Therefore, it is concluded that a constant value of B_u,v from the DEG theorem can predict the wear characteristics during a load sequence where K_u,v fails.

Extending the work of Akbarzadeh and Khonsari [27], Fereidouni et al. [26] established that the cumulative power dissipation and entropy of the tribo-system experiencing loading variation stay comparatively constant and independent of the loading variation.

Loading and Sliding Speed Sequence Effect

Along with the variable loading conditions, Lijesh and Khonsari [138] demonstrated the efficacy of the thermodynamic approach in characterizing the variable sliding speeds and arbitrary combination of both load and sliding speed. The objective of their study was to determine the useful life of tribo-pair degrading due to adhesive wear under unlubricated conditions. To visualize the onset of the failure of the contacting pair, the authors coated the brass disk with black paint. When the ball contacted the brass surface after the coating was worn, the friction force rapidly increased and fluctuated erratically. Lijesh and Khonsari [139] performed experiments for variable operating conditions by varying (i) load (ii) sliding speed, and (iii) the arbitrary change of load and sliding speed. The experimental results were compared with the results obtained from the DEG theorem and by considering Miner’s constant as 1. Comparison to experimental results showed that the maximum error for Miner’s rule was determined to be 103%, while using the thermodynamic approach, the maximum error yielded ~10%.
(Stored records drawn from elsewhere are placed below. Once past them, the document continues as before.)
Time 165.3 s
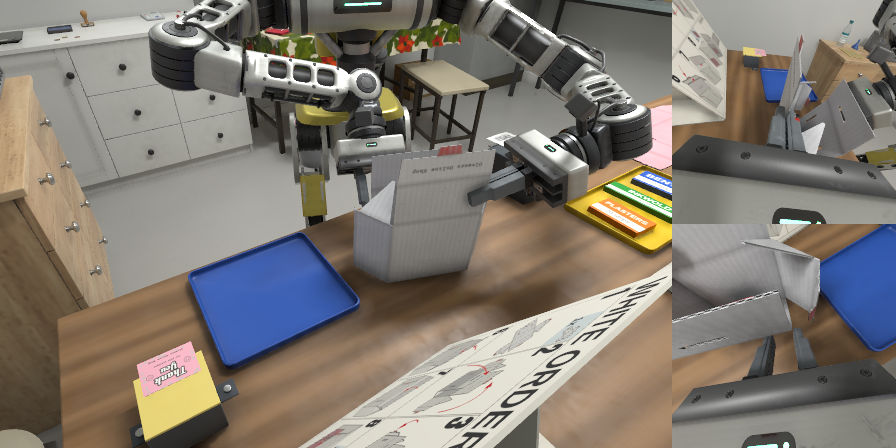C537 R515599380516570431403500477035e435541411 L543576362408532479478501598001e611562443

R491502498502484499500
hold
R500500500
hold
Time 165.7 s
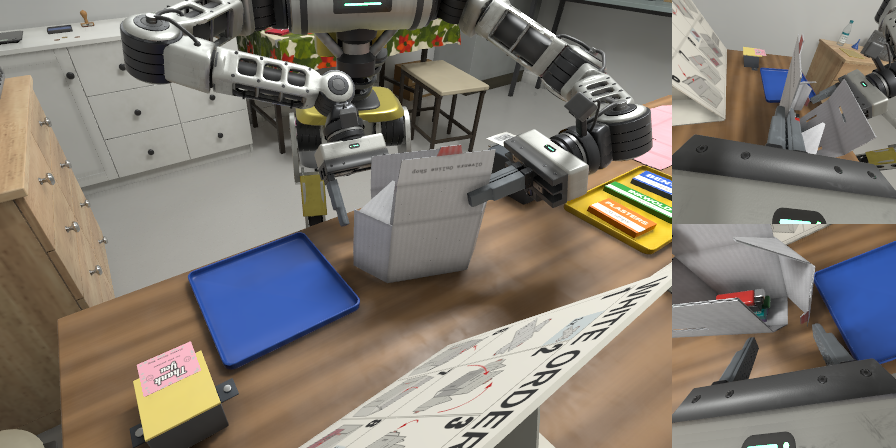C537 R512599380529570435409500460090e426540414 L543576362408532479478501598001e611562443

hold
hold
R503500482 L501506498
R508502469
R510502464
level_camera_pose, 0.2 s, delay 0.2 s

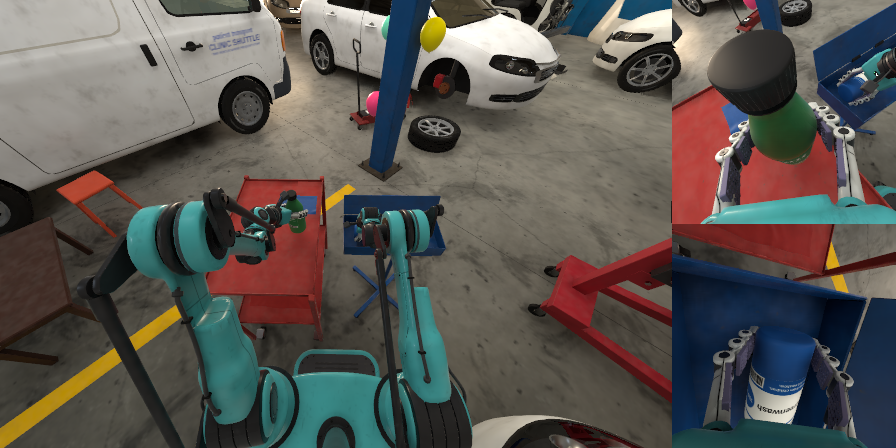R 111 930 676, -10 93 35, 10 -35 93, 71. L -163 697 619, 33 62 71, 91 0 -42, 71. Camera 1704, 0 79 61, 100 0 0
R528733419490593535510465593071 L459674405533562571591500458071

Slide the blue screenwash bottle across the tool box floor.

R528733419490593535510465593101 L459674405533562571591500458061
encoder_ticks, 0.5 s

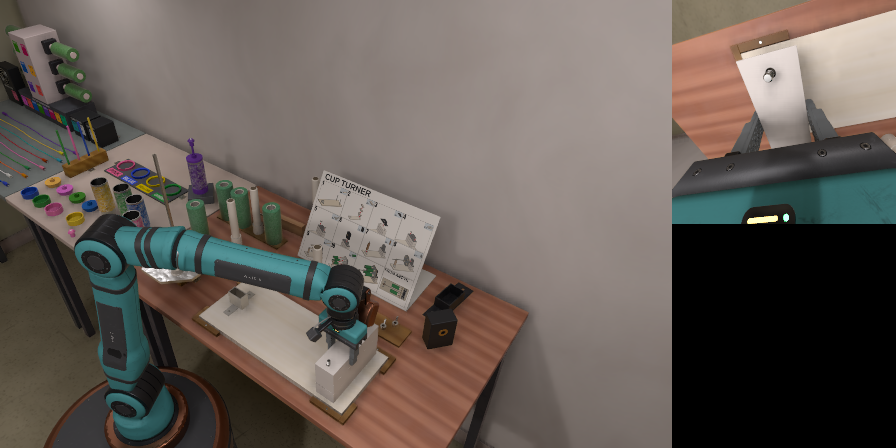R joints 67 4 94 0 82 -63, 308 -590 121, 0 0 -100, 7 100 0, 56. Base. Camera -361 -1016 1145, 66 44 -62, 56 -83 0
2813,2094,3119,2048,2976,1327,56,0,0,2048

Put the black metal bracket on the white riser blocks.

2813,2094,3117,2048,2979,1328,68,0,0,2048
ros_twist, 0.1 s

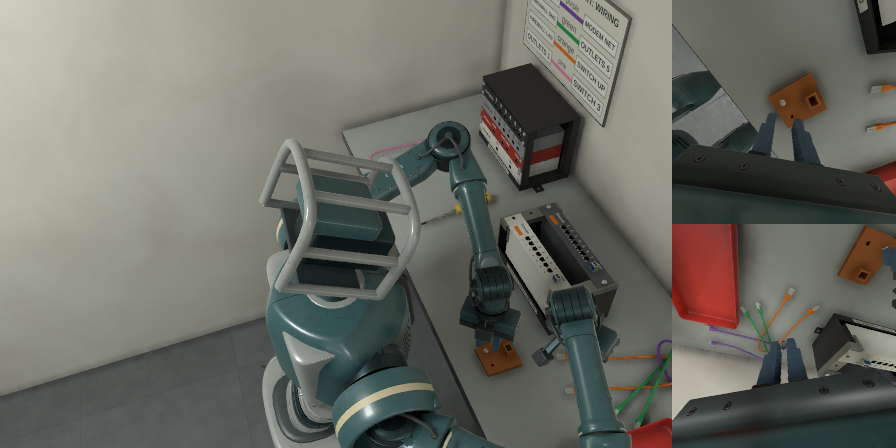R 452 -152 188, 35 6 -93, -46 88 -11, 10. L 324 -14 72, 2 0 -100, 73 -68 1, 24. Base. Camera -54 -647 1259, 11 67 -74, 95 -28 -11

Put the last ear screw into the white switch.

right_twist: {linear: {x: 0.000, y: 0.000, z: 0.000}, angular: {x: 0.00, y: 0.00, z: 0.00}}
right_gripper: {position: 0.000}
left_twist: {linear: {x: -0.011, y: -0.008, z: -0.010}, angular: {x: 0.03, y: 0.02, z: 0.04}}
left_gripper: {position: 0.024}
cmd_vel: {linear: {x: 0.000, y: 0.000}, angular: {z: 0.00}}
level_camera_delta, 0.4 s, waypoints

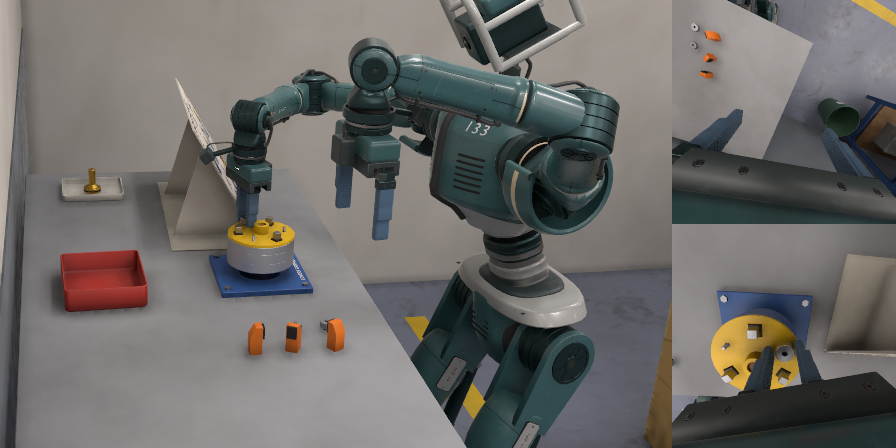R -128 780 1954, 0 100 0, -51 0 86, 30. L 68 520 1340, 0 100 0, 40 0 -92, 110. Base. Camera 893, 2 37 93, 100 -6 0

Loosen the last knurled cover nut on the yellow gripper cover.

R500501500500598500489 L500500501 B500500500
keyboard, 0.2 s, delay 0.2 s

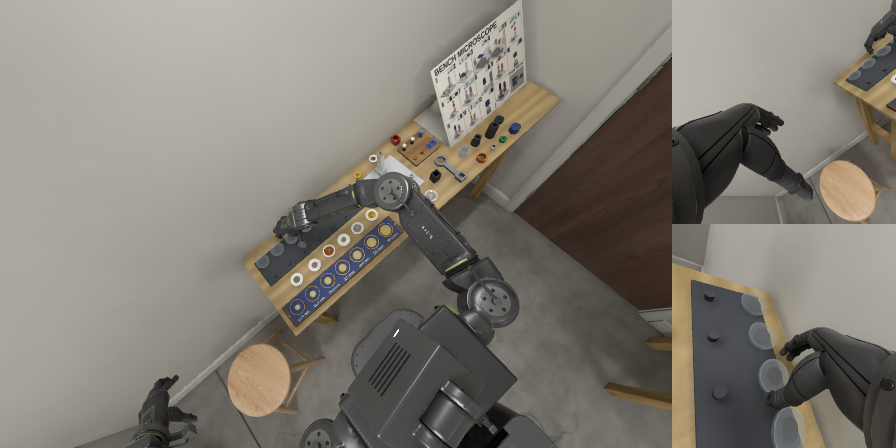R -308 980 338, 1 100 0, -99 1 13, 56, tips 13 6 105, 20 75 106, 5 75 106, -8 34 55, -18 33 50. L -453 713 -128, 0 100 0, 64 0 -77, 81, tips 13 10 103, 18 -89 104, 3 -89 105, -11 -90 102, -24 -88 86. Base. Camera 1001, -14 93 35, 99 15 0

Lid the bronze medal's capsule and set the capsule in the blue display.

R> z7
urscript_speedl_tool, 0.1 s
3.1.3. Bidirectional Sliding and Uniform Operating Condition

Most of the developed wear models are best suited for characterizing the wear of tribo-pairs undergoing a unidirectional sliding motion [140,141,142,143]. However, in practice, many machines experience a reciprocating or oscillatory motion that necessitates characterizing wear of a bidirectional sliding motion [92,144,145,146,147,148]. Determination of the useful life of components experiencing bidirectional motion is crucial to avoid catastrophic failure of the machine. For example, as a result of flow-induced vibration, 60 pressurized water reactors were reported to have leaked due to the bidirectional wear/corrosion of steam generator tubes [149]. Hwang et al. [150] also reported severe damage to steam generator tubes in Korean nuclear power plants. The San Onofre Nuclear Generating Station unit had to shut down due to the damage of the steam generator tube in 2012 [151].

During the bidirectional sliding motion (see Figure 15a), the magnitude of velocity V and friction force $F$ varies between the negative and positive values, while the friction coefficient value µ remains positive and varies from zero to µ (see Figure 15b).
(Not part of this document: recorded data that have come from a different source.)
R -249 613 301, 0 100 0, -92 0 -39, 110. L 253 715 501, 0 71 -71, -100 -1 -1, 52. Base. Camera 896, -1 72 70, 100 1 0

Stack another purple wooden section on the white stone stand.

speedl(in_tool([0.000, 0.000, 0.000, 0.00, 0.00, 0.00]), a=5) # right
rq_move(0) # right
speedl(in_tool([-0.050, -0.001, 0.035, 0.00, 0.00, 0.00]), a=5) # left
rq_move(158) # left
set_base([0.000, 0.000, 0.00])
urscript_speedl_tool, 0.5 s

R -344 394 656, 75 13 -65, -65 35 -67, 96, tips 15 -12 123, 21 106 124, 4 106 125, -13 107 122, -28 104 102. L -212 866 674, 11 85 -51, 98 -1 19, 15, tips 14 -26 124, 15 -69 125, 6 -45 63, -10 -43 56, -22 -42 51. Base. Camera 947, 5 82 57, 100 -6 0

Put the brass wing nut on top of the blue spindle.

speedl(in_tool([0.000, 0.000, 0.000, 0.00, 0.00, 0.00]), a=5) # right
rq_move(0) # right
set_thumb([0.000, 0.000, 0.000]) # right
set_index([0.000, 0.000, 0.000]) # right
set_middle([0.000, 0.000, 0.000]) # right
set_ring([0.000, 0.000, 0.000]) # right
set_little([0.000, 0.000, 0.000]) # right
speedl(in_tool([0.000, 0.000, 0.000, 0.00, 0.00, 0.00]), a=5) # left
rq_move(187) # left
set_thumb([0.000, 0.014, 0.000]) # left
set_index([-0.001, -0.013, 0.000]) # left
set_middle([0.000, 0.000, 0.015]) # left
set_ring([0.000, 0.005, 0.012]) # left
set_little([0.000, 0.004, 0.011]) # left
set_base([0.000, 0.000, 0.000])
Research shows that applying the Archard equation to assess wear in a bidirectional sliding motion does not yield satisfactory results [147,148,152,153,154,155,156]. The reason is often attributed to factors such as the variation in friction force, wear mode, displacement amplitude, contact geometry, etc. In contrast, energetic and entropic characterization of wear in bidirectional motion confirms the experimentally observed linear relationship between the wear rate and the dissipated friction energy and entropy generation [143,144,145,156].

Lijesh and Khonsari [157] proposed a wear equation (Equation (20)) characterizing the wear of tribo-pairs in bidirectional motion using the degradation-entropy generation (DEG) theorem, which considers both the first and the second laws of thermodynamics along with degradation forces. It is worth mentioning that the term $\mu VP$ in Equation (29) is the frictional energy dissipated during the sliding motion. This is equivalent to the expression provided by [5,152,158] but without considering the temperature. In other words, the energy dissipation expression used in references [5,152,158] is a subset of Equation (18). This suggests that the DEG theorem can be used to derive a generalized expression to characterize the wear of tribo-pair in a bidirectional sliding condition.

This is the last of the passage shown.